Rationalize and expand testing model #24

RichardBruskiewich · 2024-03-04T20:49:30Z

Added OneHopTests and StandardsValidation to TestObjectiveEnum
Refactored test_env and test_runner_settings upwards to TestRunSession
Embed a multivalued test_run_parameters tag=value' slot in TestRunSession to allow for global configuration of TestRunner
Renamed runner_settings to test_runner_settings and move upwards to TestEntity, for fine grained test-data driven local configuration of a TestRunner
Removed unneeded TestCase subclasses

…nerate artifacts

…simplified global TestRunner tag=value configuration as TestRunSession.test_run_parameters slot; further documented usage in a few places; removed some TestCase subclasses that felt superfluous given the aforementioned TestRunner configuration changes.

maximusunc · 2024-03-07T14:26:31Z

project/graphql/translator_testing_model.graphql

 type TestRunSession
  {
    id: Uriorcurie!
    name: String
    description: String
    tags: [String]
+    testRunnerSettings: [String]
+    components: [ComponentEnum]


I don't think components should be all the way up at the TestRunSession. I think it needs to stay down at TestCase. We could conceivably want to run tests against different components in the same Test Run (Session)

A use case could be TRAPI validation. We would hit all levels, KPs, ARAs, ARS, make sure that none of them are breaking the standard.

Hi @maximusunc, components are a List[str] of infores identifiers of target components. The implicit assumption that was made (perhaps incorrect, I guess) was that all of the test_entities (test data - TestAssets/Cases/Suites) of a given TestRunSession will be run against all of the specified components. If a TestRunSession is a heterogeneous mix of testing targets for which the data is not mapped one-to-one, then of course, this assumption is violated. I guess it just depends how one decides to cut the cake.

As promised @maximusunc (cc: @sierra-moxon), I will try to express my sense of the testing landscape. I suspect there is no "right answer" to this... that your current implementation is equally tenable... Just trying to "think out loud" here.

Anyhow, I would see the planning of the test process as an ordered series of test configuration decisions. Here's an order I have sort of followed in earlier testing work:

which component do you wish to test (UI, ARS, ARA, KP, ??)

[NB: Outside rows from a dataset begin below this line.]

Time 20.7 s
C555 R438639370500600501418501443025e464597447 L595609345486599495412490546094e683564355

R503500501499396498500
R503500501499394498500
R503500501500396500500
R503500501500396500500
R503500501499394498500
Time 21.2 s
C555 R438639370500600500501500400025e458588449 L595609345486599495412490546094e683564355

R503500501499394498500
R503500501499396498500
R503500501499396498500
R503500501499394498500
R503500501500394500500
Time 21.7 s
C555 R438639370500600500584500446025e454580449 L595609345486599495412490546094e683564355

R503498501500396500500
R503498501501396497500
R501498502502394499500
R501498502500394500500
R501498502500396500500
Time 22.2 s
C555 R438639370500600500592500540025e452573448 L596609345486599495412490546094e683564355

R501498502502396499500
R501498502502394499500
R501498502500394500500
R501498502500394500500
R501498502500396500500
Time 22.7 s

within which environment are you running the component to be tested?

which category of test ("TestRunner") do you which to run against the component

within what global context do you wish to test (e.g. TRAPI version, Biolink version, ???)

what test data (TestAssets/Cases/Suites) do you wish to use as input?

when do you want to run the test?

how do you wish to assess the test results?

My general sense is that the answers to all of the above questions could be aggregated within a top level TestRunSession declaration.

What I understand, however, is that from your perspective, a TestRunSession is mainly a scheduled (timestamped) container for any ad hoc set of test data (TestAssets/Cases/Suites) to be processed, and that the test data itself will specify where it is consumed (i.e. which component) thus different members of the test_entities array of test data could be routed to different target components, albeit, all processed by the same specified TestRunner.

Nothing wrong with that, I guess... one is simply embedding the answer to question 1 above, inside the test data returned in response to question 5. On that note, would the test_env also belong there as well, or does that parameter tend to be more global to a given test run?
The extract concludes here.